Neuroimaging Findings and Outcome in Pediatric Cephalocele with Chiari II-Like Stigmata

Author(s): Rida Salman, Nilesh K. Desai, Stephen F. Kralik, Michael A. Belfort, Livja Mertiri, Gunes Orman , Thierry A.G.M. Huisman

Background and Objective: There is a known association between Chiari malformation and occipital encephalocele. We aim to identify the frequency of Chiari II-like neuroimaging findings and radiologic and clinical outcomes after surgical repair in pediatric patients with cephalocele.

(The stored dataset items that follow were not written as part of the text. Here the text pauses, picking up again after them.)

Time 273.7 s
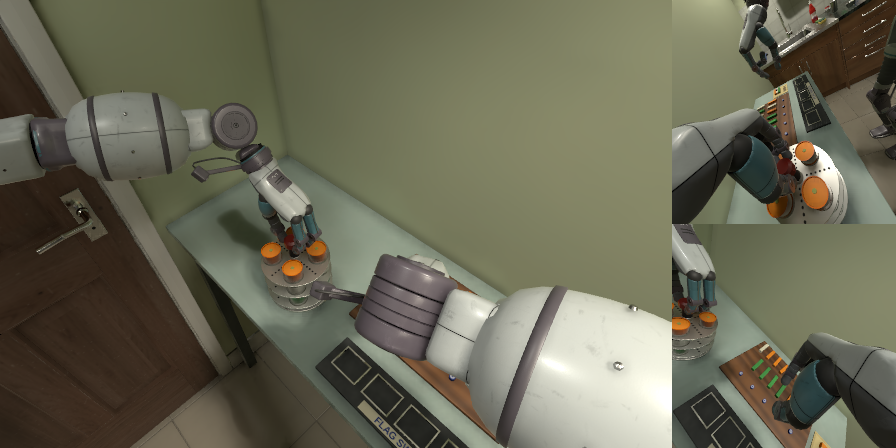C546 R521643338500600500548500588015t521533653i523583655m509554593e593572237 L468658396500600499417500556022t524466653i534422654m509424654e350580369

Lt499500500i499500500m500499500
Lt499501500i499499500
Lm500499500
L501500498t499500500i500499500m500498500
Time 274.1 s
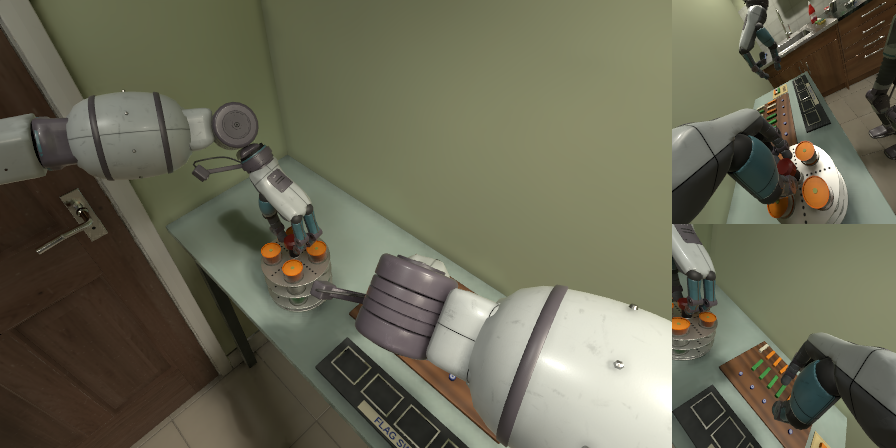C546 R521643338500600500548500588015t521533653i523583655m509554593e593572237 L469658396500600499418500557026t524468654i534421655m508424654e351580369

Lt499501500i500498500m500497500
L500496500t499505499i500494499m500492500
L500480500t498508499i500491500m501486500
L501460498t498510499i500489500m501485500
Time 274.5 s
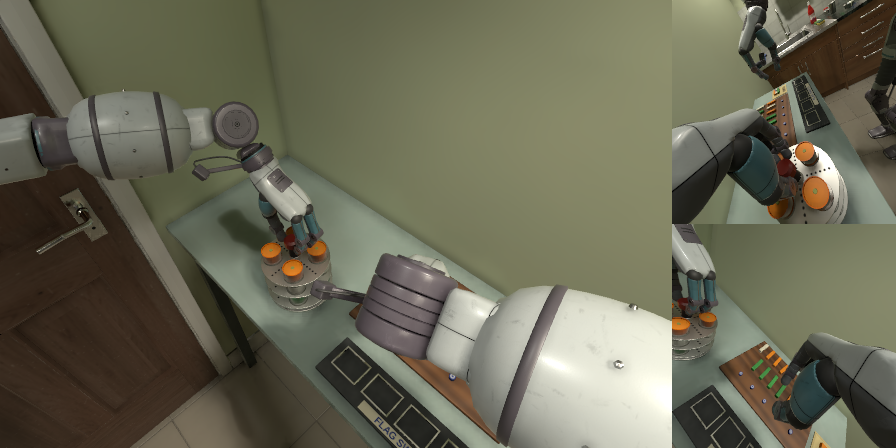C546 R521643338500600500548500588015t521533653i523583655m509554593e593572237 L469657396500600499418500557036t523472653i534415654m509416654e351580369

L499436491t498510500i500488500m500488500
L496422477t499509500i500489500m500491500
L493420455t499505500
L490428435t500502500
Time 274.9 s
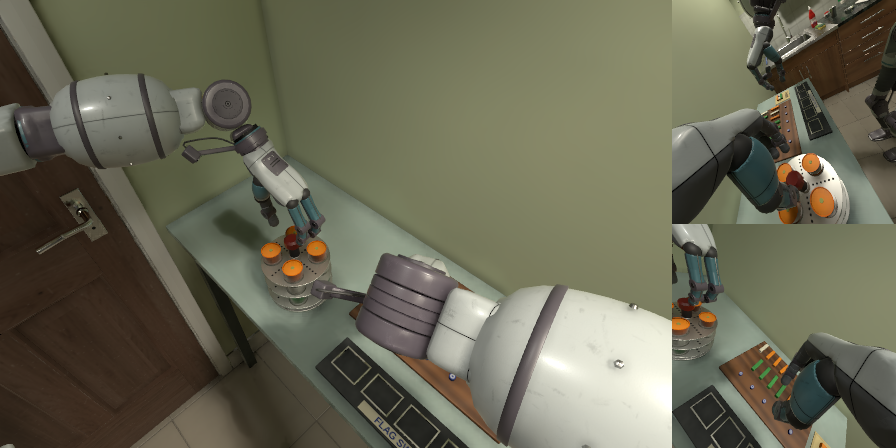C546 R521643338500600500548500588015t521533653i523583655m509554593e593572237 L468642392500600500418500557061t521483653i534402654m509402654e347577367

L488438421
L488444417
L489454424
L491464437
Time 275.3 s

Materials and Methods: Retrospective review of brain CT and MRI of children with cephalocele between 1/1/2011-11/30/2021 was performed in consensus. Demographic, clinical and surgical data were recorded. The location and size of defect, type of herniated tissue, posterior fossa size, hindbrain herniation (HH) into the upper spinal canal, tectal beaking (TB), cortical malformation (CM), corpus callosum abnormalities and hydrocephalus were collected. Clinical and radiologic outcome were noted.

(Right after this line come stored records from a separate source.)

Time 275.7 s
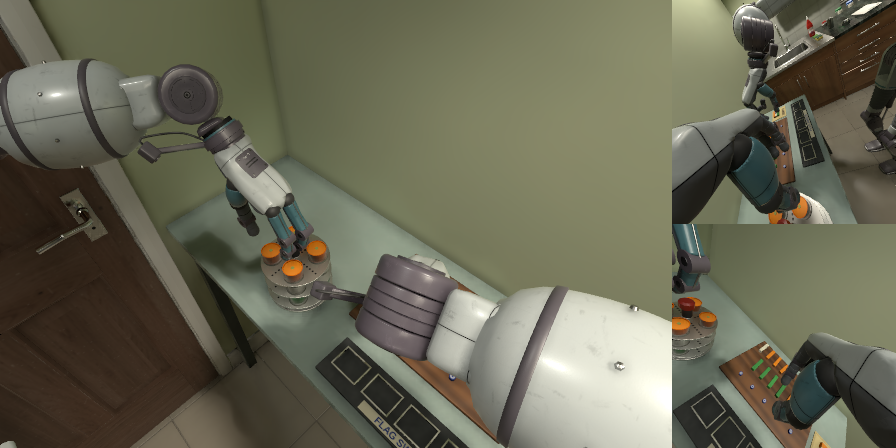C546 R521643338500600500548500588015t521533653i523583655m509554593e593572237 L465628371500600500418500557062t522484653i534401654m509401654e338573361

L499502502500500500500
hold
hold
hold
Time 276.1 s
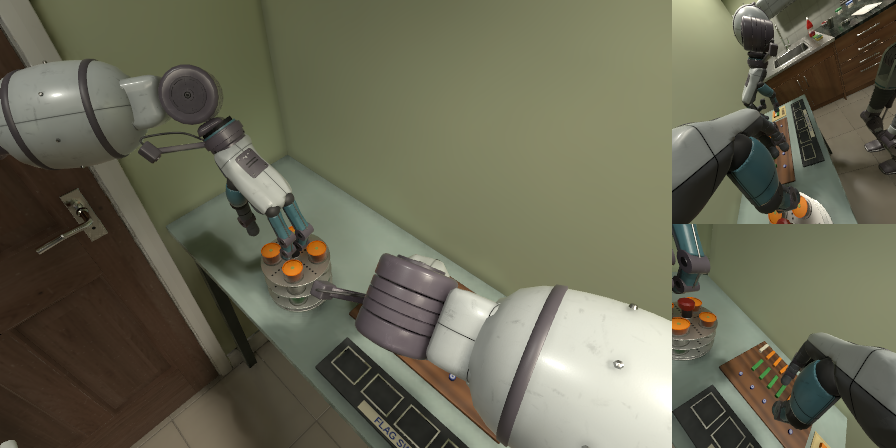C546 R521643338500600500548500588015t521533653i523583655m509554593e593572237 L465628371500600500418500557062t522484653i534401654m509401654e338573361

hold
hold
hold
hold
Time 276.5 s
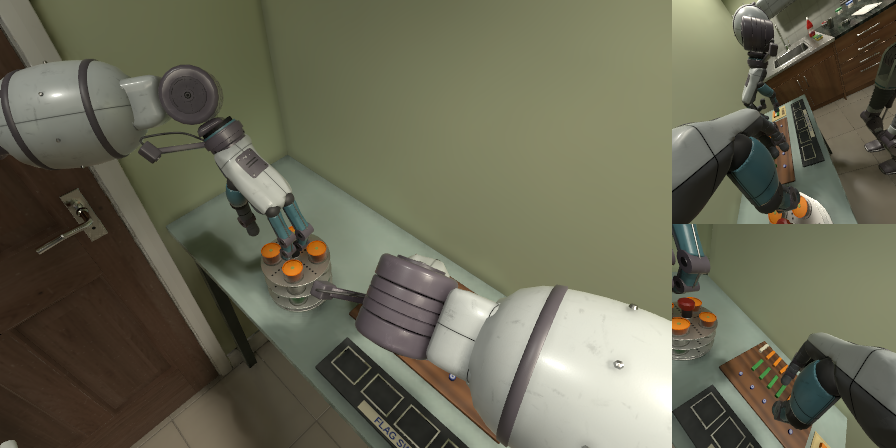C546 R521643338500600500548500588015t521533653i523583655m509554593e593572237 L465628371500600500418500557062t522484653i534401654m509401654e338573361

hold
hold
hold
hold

Results: Twenty-six patients were included (19 females, 73%) with mean age at diagnosis 121+/-565 days. Neuroimaging showed occipital defect in 23 (89%), meningoencephalocele in 18 (69%) and small posterior fossa in 18 (69%). HH was present in 12 (46%), TB in 5 (19%) and CM in 11 (42%). No hydrocephalus in 15 (58%), normal corpus callosum in 11 (42%) patients. One patient did not have documented clinical follow-up note. Sixteen (64%) had good outcome. No statistically significant difference in clinical outcome regarding the radiologic findings at diagnosis. Small posterior fossa (p=0.04) and presence of HH (p=0.001) on initial imaging was associated with postsurgical HH. Defect location (p=0.03) and presence of hydrocephalus (p=0.01) on initial imaging was associated with postsurgical hydrocephalus.

Conclusions: Less than half of cephalocele patients demonstrate Chiari II-like findings on initial imaging. Variable changes in HH and hydrocephalus occur following surgery suggesting that it is an acquired deformity sequence.